眠りの森のシンデレラ
「お味はどうですか?」
琶子の慌てふためく姿を想像していた清は、自分の思っていた反応と全く違う反応を見せる琶子に驚く。
仕掛けに乗らぬとは、ある意味大物か?
だが、まぁ……それはそれで面白い、と不敵な笑みを浮かべる。
「材料も一流だがシェフの腕も確かだ」
琶子は破顔させ「でしょう、でしょう」と何度も頷く。
「ん……薫……。桜井薫、奴か?」
「エッ、榊原さん、ご存じなんですか薫さんのこと」
「各国大使館御用達として有名だ。

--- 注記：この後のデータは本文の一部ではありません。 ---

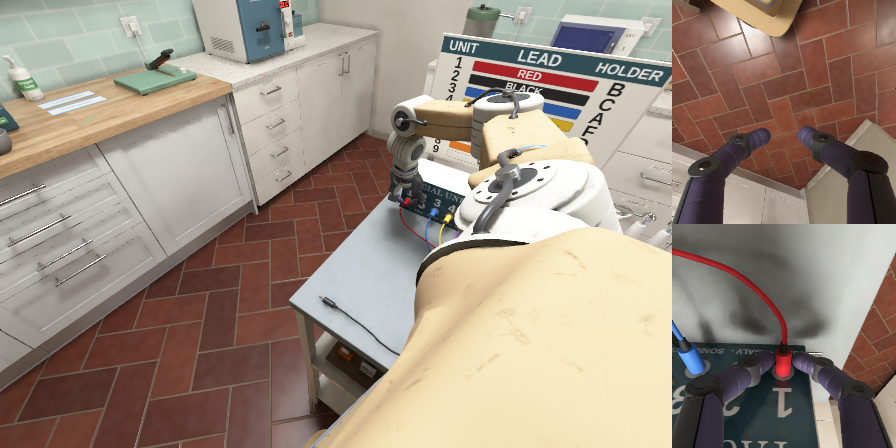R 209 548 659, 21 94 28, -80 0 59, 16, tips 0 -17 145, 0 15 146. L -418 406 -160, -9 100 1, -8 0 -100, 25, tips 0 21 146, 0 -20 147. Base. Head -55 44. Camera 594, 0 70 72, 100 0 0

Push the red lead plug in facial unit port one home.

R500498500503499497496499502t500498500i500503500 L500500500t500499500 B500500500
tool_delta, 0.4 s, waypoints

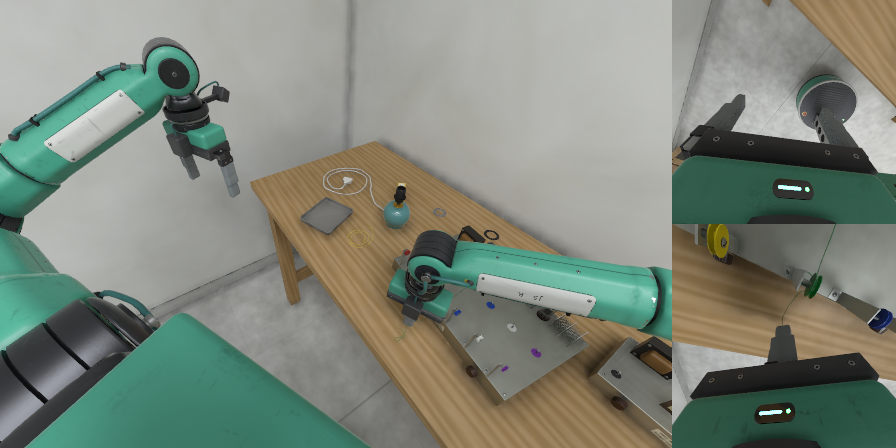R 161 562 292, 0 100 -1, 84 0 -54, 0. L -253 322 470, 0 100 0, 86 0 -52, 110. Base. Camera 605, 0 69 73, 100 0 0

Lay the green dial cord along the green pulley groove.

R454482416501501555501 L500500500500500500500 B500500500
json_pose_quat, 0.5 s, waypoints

めったに姿を現さないため、謎のパティシエと呼ばれている」
清は紅茶を一口飲み、生チョコに視線を向ける。
琶子はそれに気付き、チョコをピックで刺し、また、清の口元に持っていく。
すると、先程と同様、清はそれをパクリと口に入れる。
やっぱり、餌付けだ! 琶子は喜々とする。
「えっと、そんなに有名だったのですか? 薫さんって」
思わぬ事実発覚に、琶子は驚く。
どおりで、超越美味しいはずだ、とクッキーを手に取り、何年もそのことを知らなかった私って……なんて失礼な奴なのだろう、と猛反省する。
「君は世間知らずなのか、それとも無知で馬鹿なのか」
清からの屈辱的な言葉がそれに追い打ちをかける。
琶子は怒るよりも顔を真っ赤にし、俯き、呟く。